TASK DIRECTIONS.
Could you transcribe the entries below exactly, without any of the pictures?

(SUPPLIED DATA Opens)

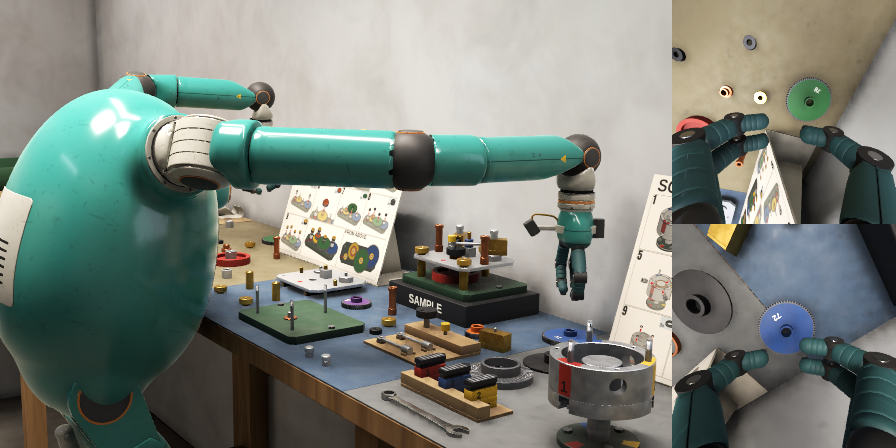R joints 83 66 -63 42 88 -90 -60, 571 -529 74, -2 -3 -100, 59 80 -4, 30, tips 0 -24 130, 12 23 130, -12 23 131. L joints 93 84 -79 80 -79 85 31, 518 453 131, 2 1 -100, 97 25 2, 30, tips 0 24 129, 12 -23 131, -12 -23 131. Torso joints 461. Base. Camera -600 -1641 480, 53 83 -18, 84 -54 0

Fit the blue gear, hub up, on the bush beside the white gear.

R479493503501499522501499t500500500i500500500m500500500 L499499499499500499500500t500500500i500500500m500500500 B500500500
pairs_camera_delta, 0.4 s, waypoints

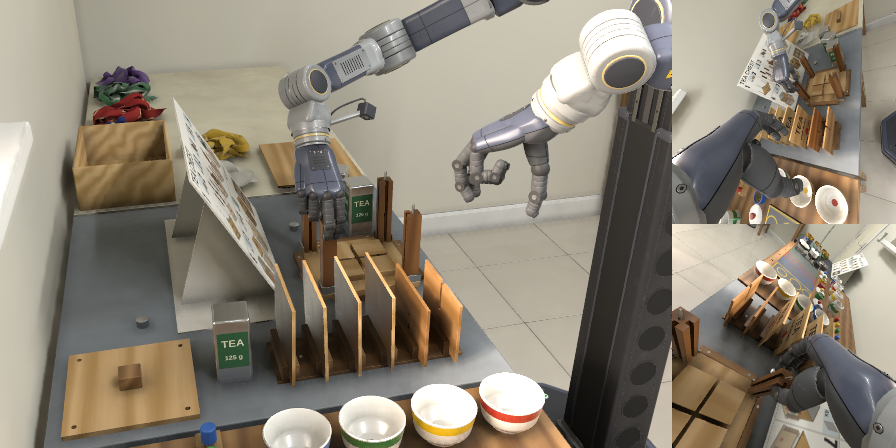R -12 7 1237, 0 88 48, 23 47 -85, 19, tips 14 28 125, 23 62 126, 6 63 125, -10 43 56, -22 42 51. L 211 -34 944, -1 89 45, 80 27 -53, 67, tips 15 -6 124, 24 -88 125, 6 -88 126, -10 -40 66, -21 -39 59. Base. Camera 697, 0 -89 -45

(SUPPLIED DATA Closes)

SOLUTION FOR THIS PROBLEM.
R joints 83 66 -63 42 88 -90 -60, 571 -529 74, -2 -3 -100, 59 80 -4, 30, tips 0 -24 130, 12 23 130, -12 23 131. L joints 93 84 -79 80 -79 85 31, 518 453 131, 2 1 -100, 97 25 2, 30, tips 0 24 129, 12 -23 131, -12 -23 131. Torso joints 461. Base. Camera -600 -1641 480, 53 83 -18, 84 -54 0

Fit the blue gear, hub up, on the bush beside the white gear.

R479493503501499522501499t500500500i500500500m500500500 L499499499499500499500500t500500500i500500500m500500500 B500500500
pairs_camera_delta, 0.4 s, waypoints

R -12 7 1237, 0 88 48, 23 47 -85, 19, tips 14 28 125, 23 62 126, 6 63 125, -10 43 56, -22 42 51. L 211 -34 944, -1 89 45, 80 27 -53, 67, tips 15 -6 124, 24 -88 125, 6 -88 126, -10 -40 66, -21 -39 59. Base. Camera 697, 0 -89 -45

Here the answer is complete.